Inmerso dentro de un extenso parque nacional, lo denso de la selva choca con un pueblo, donde el ruido delata la cercanía a la imponente catarata. En Zambia, del otro lado de la garganta, un pueblo se levanta con el nombre de Livingstone por justas razones. Hombre pionero que no descubre el afluente, pero sí el primero que lo da a conocer en Occidente, en la búsqueda sin precedente de la fuente del Río Nilo. Allí, con tremendo vacilo, el caudaloso Zambezi se hace innavegable por sus estrepitosos rápidos y cascadas; sin barreras, divide las fronteras de lo que alguna vez fuera Rhodesia del Norte y del Sur -cuarto con Botsuana y Namibia-. Pero lo llamativo no es el caprichoso motivo con el que África fue dividido un siglo y medio atrás, sino la existencia de un pueblo en convivencia con la selva, la consecuencia del hábitat compartido, la influencia de dos mundos que dialogan, como cuento de Kipling o de Quiroga. ¿En cuántos lugares del mundo pasa algo tan rotundo?
Se escucha con potencia el agua que cae con violencia; abruma la humedad, llueve hacia arriba contra la gravedad. La selva atrae pájaros y bichos que se mueven por los nichos de las plantas gruesas y vegetación espesa; entre las flores y sus mil colores. En la tarde los monos babuinos hacen de los árboles su casa, de los techos sus trechos, y en los jardines motines. ¡Más de uno querrá tirarles con pistola de balines! Los jabalíes invaden las calles como en Iguazú los coatíes. De noche búfalos y elefantes que caminan como antes; cuando era todo selva y no había habitantes. Los turistas que visitan se deleitan con la salvaje naturalidad de las fieras; mientras los habitantes se irritan ante semejante comodidad. Los histéricos primates entran por los remates, abren heladeras y se llevan hasta las hieleras; atacan con sus garras a los perros que les ladran. Los locales se quejan de los paisajes invadidos de chanchos salvajes; se molestan por los elefantes que rompen muros, gigantes que no toleran las limitantes de los pobladores ocupantes.
Convivir con la naturaleza requiere cautela y destreza: Unos chicos evitan una plaza por los monos que andan en masa; un hombre frena sus pasos con temor y espera a pesar del calor, que se alejen los elefantes y su rigor arrogante; se oye una frenada de quien deja pasar jabalíes que cruzan en manada; una mamba negra pasa por un bar de turistas y suenan los teléfonos de los especialistas. La gente se aleja del río; nadie quiere averiguar qué come un cocodrilo, y prefiere esquivar el estilo territorial del hipopótamo bestial. Acá no hay ladrones, asaltos ni matones, pero de noche no se puede andar y las puertas se deben cerrar; nadie exagera el coraje en un ambiente tan salvaje. No es el delito el encuentro fortuito; no hay miedo a los asaltantes, hay respeto a los elefantes; nadie sale a robar pero los animales te pueden matar. La inseguridad ciudadana no es el robo a mano armada; no es aquella sensación lo que alimenta los medios de comunicación. A poca distancia de aquel territorio, reina la selva con toda su inconstancia. Los antílopes, los felinos, las serpientes dominan el día y la noche. Lo asombroso de la escena no es la libertad de la hiena o de bestias que desdibujan las lineas de las campiñas; Lo que extraña es la rutina que domina. Los buscados animales, muchas veces maltratados sin pudor, depredados como un roedor, cazados y visitados en caros safaris, caminan por los jardines, pasean por las casas y nadie los caza, se apropian de la calle como si fuese un valle; pasan por ciudadanos como cualquier fulano.
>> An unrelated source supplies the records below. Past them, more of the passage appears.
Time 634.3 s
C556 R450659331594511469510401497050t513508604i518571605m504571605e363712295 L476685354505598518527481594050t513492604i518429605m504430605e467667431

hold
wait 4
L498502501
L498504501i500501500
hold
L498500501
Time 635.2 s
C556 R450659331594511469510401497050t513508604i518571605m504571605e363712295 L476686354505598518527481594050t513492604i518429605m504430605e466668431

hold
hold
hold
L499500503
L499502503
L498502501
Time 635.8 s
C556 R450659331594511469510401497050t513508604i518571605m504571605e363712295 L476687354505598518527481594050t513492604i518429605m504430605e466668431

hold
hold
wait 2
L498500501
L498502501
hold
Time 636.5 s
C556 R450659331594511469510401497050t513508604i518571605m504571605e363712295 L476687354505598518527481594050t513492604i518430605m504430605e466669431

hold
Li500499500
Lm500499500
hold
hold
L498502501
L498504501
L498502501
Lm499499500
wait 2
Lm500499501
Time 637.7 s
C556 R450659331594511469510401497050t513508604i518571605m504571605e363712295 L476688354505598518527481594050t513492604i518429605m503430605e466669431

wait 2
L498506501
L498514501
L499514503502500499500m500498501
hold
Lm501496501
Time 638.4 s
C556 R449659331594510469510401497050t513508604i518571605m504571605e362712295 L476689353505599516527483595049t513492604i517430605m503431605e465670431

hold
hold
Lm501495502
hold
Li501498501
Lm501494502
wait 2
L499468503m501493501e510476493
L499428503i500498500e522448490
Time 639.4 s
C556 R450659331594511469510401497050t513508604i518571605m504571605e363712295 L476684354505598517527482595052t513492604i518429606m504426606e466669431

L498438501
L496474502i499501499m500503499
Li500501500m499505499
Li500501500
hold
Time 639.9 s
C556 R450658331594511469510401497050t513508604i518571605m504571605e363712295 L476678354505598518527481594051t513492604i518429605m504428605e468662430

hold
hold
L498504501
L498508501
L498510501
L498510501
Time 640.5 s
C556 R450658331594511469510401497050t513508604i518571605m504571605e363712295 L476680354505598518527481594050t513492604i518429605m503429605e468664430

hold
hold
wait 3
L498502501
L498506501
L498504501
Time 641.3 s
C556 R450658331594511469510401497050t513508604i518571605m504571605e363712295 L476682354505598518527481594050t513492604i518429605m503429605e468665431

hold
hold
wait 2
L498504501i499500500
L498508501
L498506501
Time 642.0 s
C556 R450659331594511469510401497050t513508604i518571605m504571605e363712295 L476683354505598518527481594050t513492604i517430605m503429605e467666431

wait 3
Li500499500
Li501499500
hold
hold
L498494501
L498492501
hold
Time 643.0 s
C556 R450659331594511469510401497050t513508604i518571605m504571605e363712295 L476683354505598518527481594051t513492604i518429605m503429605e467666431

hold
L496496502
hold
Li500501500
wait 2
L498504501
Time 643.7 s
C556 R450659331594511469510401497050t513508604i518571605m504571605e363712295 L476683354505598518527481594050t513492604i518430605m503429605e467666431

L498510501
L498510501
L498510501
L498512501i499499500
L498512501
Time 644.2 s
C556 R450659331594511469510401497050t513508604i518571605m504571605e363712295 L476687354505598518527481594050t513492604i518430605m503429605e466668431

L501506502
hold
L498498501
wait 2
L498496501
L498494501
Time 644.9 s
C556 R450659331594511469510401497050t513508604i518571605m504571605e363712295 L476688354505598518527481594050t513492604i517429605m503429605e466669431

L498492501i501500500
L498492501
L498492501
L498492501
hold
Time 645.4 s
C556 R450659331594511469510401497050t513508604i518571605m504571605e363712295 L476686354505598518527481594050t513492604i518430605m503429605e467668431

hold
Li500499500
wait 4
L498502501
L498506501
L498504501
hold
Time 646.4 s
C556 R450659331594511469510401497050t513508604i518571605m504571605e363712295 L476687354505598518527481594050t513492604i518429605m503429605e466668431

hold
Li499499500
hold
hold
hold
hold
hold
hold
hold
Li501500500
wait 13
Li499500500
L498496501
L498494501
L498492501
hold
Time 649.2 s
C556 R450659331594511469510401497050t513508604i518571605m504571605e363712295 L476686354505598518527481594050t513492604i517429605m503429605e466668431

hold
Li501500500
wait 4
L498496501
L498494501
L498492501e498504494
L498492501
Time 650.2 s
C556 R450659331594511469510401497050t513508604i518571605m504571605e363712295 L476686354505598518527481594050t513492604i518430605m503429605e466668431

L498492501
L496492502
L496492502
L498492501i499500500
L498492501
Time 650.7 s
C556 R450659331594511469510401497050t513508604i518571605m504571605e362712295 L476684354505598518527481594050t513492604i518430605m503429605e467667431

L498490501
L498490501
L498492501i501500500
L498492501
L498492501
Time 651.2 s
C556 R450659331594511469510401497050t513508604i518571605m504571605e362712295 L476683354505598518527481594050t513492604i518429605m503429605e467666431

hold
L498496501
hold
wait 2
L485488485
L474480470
Y como no es la desigualdad lo que aqueja la ciudad; la intuición nos ofrece una nueva lección, de qué es un riesgo y qué es un sesgo. De respetar lo que no se puede controlar. De qué significa tener miedo cuando la noticia no es la injusticia; donde la realidad no es la criminalidad. Una vida donde no hace falta una reja alta, pero toca acostumbrarse a toparse con bestias y relacionarse sin molestias.
Este el destino de los habitantes que se asientan entre elefantes; de ser vecino de animales mortales; de ser residente entre caminos ancestrales; paisano de un rumbo nómada en el suelo africano. Y tal vez sin intención en esta temible coalición, las bestias se domestican entre los que habitan, se acostumbran a vivir de las sobras, no les importa las obras; Se aprovechan de las plantaciones, los mangos y las naranjas y no perciben las divisiones que la lógica del hombre les propone.
En Victoria Falls, las leyes de la selva y del hombre conviven con cierto control. Tal vez exista un pacto que se firmó con el primer contacto, una especie de vínculo simbiótico pero a su vez algo frenético, cuando al encontrarse dos mundos hubo que acordar una forma diferente de habitar.